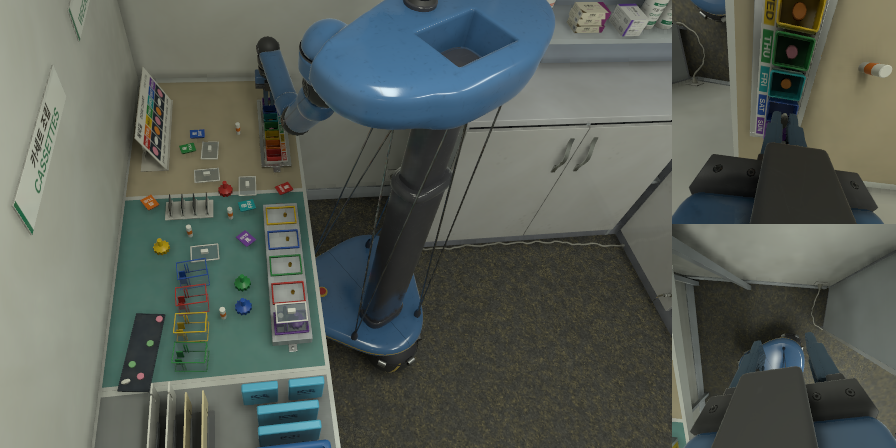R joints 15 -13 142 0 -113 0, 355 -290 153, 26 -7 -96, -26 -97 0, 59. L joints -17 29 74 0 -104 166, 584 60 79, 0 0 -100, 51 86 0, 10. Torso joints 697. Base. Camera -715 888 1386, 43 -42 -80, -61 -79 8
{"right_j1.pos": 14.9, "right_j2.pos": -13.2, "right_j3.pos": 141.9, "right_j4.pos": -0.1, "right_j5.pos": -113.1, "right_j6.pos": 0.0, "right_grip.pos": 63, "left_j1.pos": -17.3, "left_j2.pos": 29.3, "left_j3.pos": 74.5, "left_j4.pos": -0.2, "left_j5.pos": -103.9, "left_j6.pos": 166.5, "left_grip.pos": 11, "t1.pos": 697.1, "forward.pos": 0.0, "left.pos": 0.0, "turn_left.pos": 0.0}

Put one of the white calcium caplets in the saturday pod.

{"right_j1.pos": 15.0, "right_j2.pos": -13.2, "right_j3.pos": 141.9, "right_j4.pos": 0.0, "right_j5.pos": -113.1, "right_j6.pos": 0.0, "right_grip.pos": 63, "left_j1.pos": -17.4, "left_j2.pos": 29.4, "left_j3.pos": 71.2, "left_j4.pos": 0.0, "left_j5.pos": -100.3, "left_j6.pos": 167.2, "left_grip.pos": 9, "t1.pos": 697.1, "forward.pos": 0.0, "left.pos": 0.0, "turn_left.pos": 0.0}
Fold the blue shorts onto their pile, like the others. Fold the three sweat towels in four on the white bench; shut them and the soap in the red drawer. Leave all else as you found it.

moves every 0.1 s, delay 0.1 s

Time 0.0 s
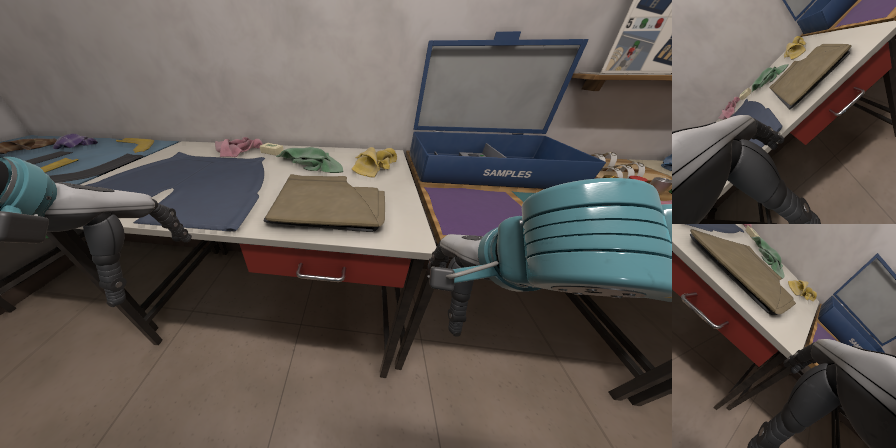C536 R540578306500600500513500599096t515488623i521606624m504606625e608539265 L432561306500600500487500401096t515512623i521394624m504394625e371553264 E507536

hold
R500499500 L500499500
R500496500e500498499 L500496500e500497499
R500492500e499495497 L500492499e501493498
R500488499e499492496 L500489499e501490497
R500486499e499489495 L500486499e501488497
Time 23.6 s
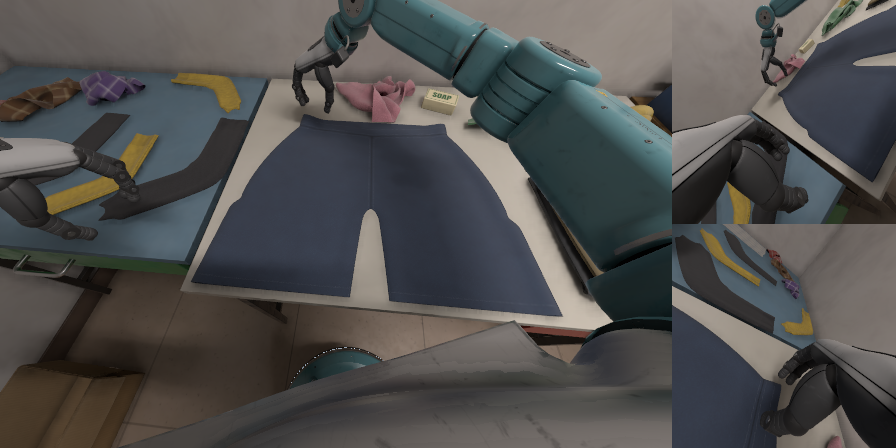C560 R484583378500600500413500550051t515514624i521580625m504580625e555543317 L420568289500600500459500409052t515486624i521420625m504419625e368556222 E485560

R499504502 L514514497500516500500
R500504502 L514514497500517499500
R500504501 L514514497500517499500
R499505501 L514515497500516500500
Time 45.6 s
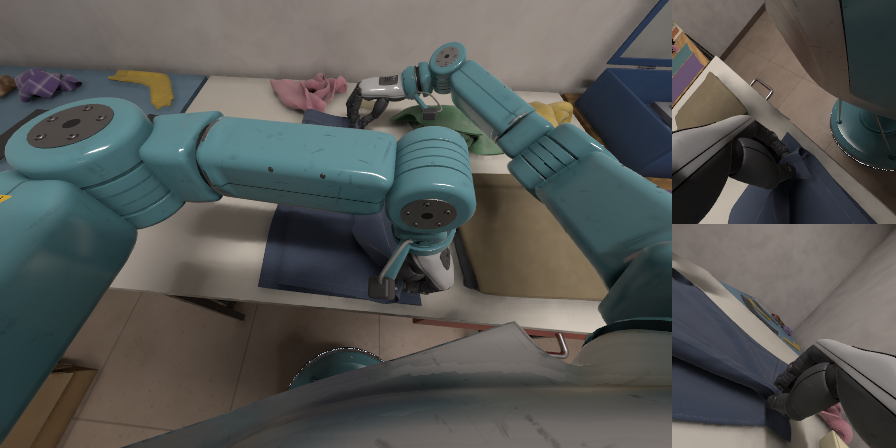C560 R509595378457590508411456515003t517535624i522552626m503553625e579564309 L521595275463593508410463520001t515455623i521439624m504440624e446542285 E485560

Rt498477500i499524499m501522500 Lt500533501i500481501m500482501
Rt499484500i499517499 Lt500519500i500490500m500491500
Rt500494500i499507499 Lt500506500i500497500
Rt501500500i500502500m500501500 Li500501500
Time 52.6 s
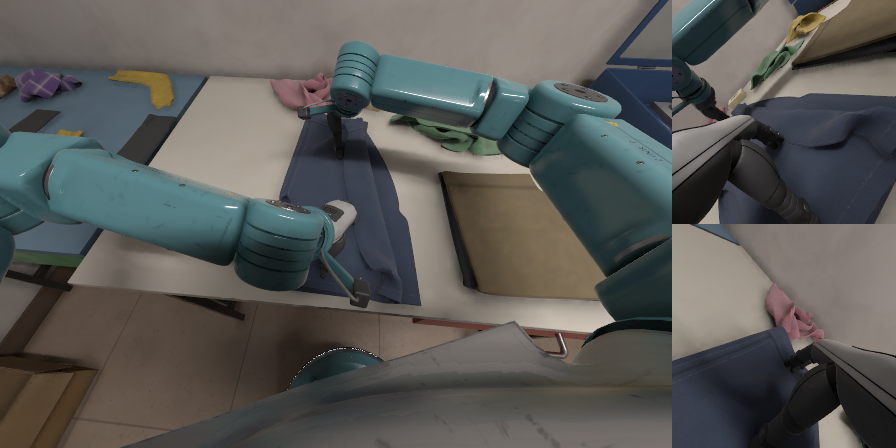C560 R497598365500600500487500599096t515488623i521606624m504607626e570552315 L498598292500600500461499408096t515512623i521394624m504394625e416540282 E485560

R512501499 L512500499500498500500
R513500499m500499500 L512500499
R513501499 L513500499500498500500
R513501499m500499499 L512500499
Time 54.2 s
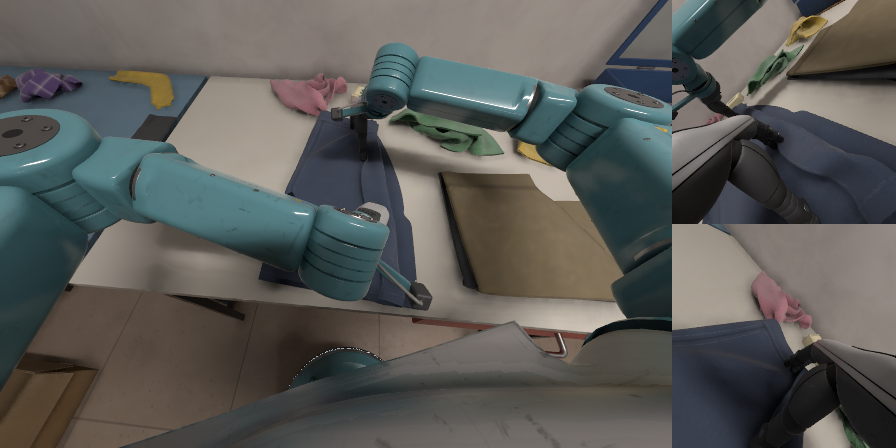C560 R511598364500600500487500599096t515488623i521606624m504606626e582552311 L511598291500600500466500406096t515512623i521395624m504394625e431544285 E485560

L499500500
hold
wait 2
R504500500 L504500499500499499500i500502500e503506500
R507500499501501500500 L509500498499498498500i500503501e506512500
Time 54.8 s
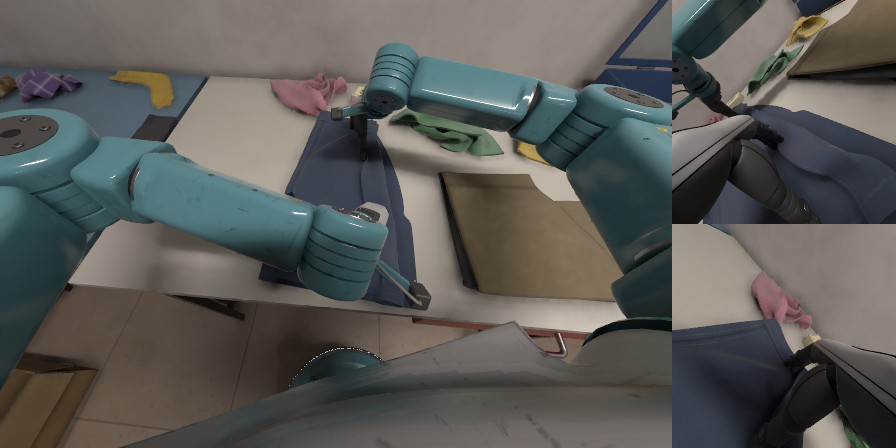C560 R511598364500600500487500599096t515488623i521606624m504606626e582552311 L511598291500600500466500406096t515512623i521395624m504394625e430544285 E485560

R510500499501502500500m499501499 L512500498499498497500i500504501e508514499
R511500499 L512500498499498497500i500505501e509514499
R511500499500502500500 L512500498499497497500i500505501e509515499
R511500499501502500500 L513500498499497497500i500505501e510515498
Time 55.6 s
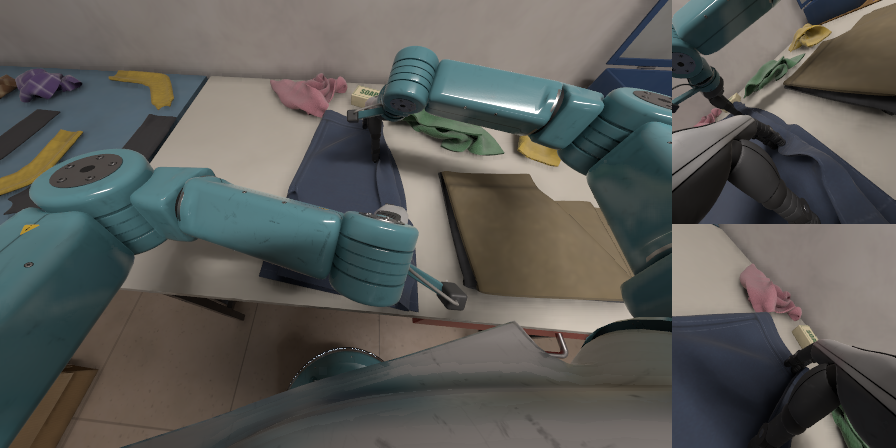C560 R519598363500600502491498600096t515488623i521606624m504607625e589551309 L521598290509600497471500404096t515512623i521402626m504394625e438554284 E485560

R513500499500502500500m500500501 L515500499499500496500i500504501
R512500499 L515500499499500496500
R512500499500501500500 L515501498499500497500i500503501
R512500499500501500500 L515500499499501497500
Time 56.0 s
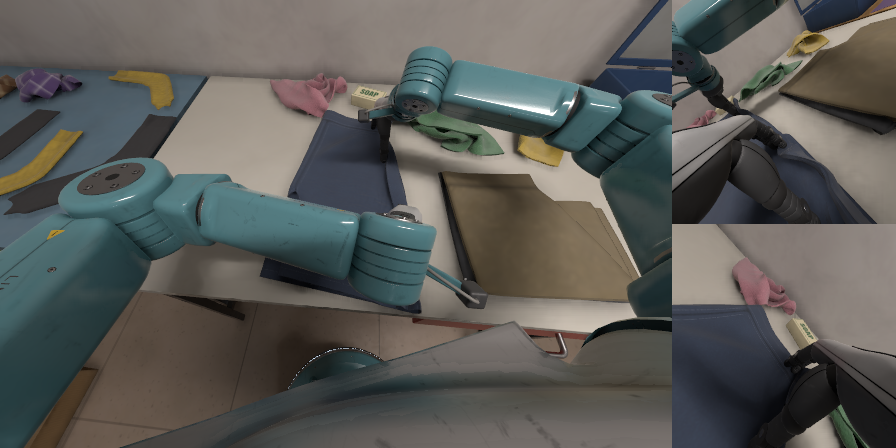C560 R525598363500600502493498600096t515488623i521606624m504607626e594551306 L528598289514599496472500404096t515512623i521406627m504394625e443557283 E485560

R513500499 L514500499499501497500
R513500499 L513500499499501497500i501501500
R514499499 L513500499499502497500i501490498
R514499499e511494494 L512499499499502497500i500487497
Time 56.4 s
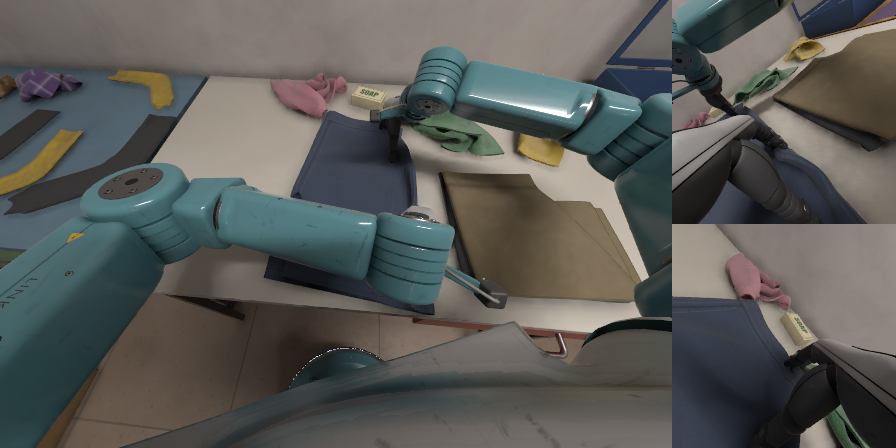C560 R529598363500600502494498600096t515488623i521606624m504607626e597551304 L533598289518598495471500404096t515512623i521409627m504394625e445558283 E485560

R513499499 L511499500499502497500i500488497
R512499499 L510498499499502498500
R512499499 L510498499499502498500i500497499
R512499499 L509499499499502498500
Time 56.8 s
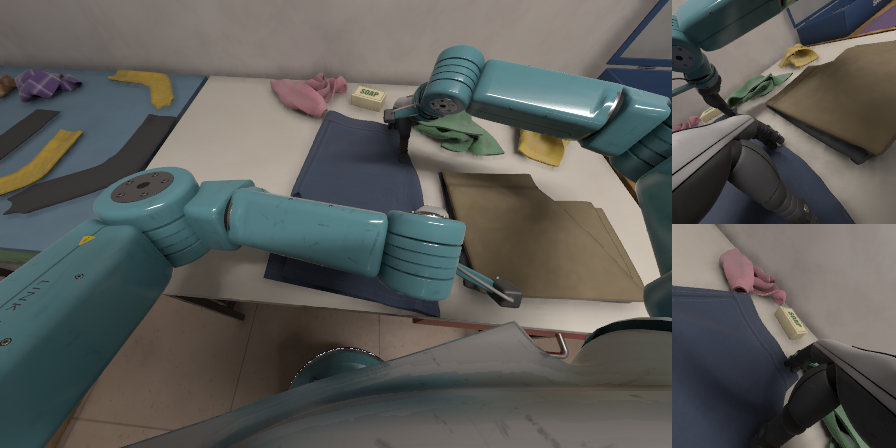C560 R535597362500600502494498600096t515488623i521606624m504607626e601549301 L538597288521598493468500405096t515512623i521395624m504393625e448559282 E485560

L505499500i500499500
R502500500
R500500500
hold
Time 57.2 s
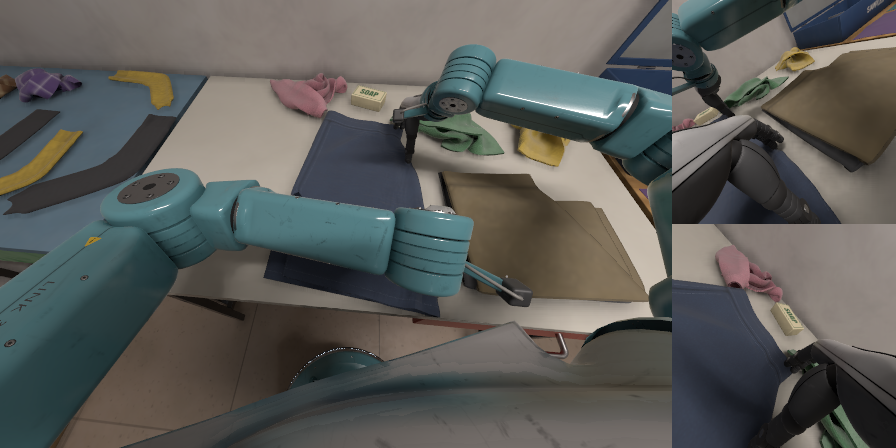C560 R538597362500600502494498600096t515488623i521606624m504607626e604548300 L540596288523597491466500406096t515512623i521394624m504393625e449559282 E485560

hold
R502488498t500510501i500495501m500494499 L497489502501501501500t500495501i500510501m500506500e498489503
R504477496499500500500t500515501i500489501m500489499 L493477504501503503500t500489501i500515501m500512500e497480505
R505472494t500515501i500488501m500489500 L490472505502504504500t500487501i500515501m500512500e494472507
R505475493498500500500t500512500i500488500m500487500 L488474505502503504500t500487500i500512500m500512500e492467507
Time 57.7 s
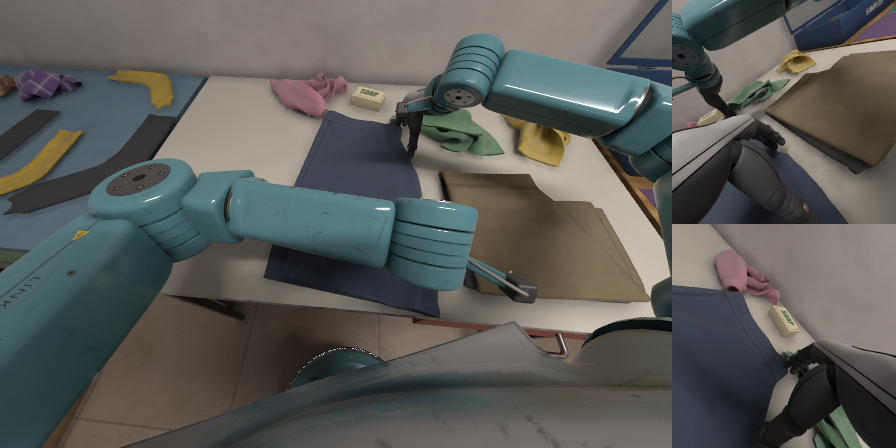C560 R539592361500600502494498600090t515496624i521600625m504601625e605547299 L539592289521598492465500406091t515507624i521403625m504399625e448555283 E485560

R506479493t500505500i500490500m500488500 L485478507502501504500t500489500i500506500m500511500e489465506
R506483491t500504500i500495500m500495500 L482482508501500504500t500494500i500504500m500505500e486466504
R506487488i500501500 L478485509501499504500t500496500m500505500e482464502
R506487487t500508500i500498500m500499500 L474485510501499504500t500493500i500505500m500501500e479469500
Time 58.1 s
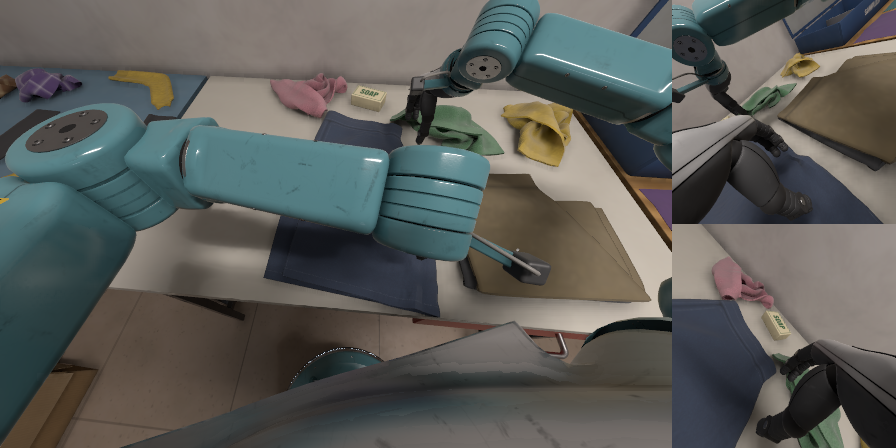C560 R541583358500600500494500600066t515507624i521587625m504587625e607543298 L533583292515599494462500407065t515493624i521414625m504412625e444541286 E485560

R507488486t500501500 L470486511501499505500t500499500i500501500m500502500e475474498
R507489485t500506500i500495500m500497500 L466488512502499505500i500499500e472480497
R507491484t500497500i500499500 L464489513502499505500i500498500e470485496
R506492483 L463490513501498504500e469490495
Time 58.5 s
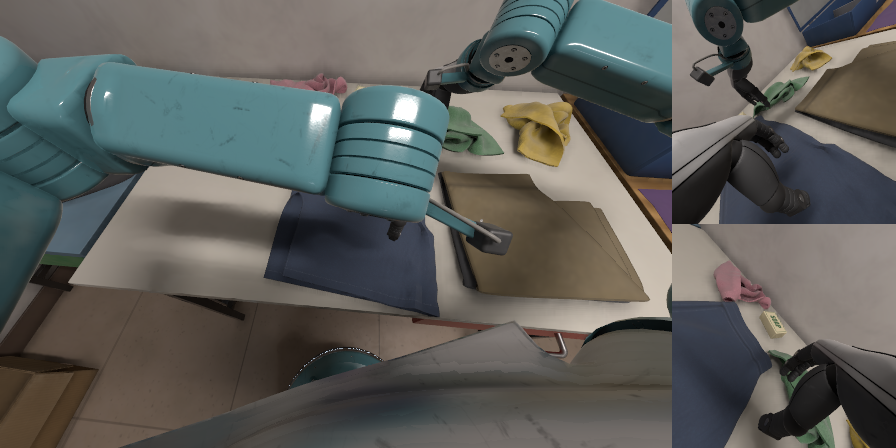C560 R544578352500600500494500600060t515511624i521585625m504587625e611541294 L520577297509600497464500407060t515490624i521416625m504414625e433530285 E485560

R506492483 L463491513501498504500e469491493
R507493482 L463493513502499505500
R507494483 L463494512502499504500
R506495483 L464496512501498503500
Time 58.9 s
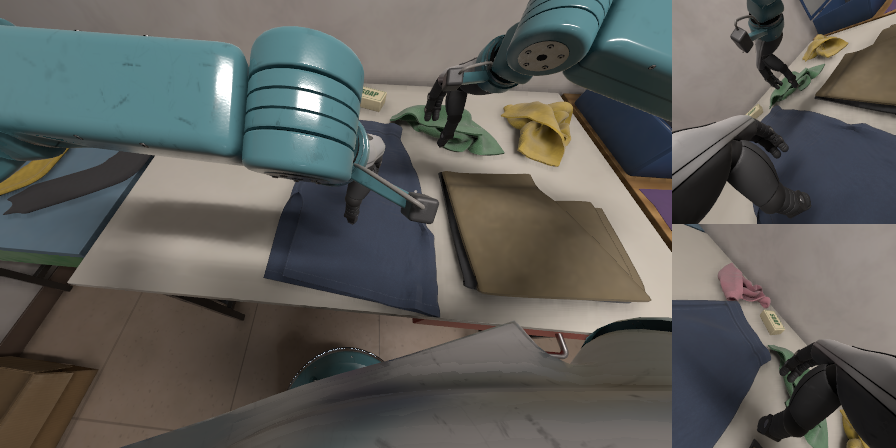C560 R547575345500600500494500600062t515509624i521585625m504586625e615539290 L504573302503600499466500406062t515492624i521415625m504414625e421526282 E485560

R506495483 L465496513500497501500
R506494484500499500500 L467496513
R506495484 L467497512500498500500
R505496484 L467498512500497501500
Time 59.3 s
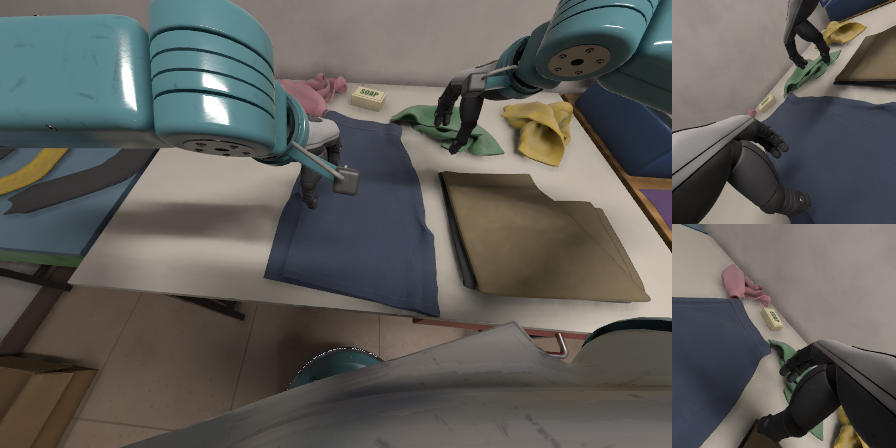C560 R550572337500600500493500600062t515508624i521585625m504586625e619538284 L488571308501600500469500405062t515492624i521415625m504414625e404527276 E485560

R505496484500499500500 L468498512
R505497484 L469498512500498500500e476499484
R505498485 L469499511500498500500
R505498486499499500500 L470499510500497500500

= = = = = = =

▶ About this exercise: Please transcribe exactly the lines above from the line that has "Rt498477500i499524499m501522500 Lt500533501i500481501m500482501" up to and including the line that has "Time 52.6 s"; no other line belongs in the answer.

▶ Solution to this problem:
Rt498477500i499524499m501522500 Lt500533501i500481501m500482501
Rt499484500i499517499 Lt500519500i500490500m500491500
Rt500494500i499507499 Lt500506500i500497500
Rt501500500i500502500m500501500 Li500501500
Time 52.6 s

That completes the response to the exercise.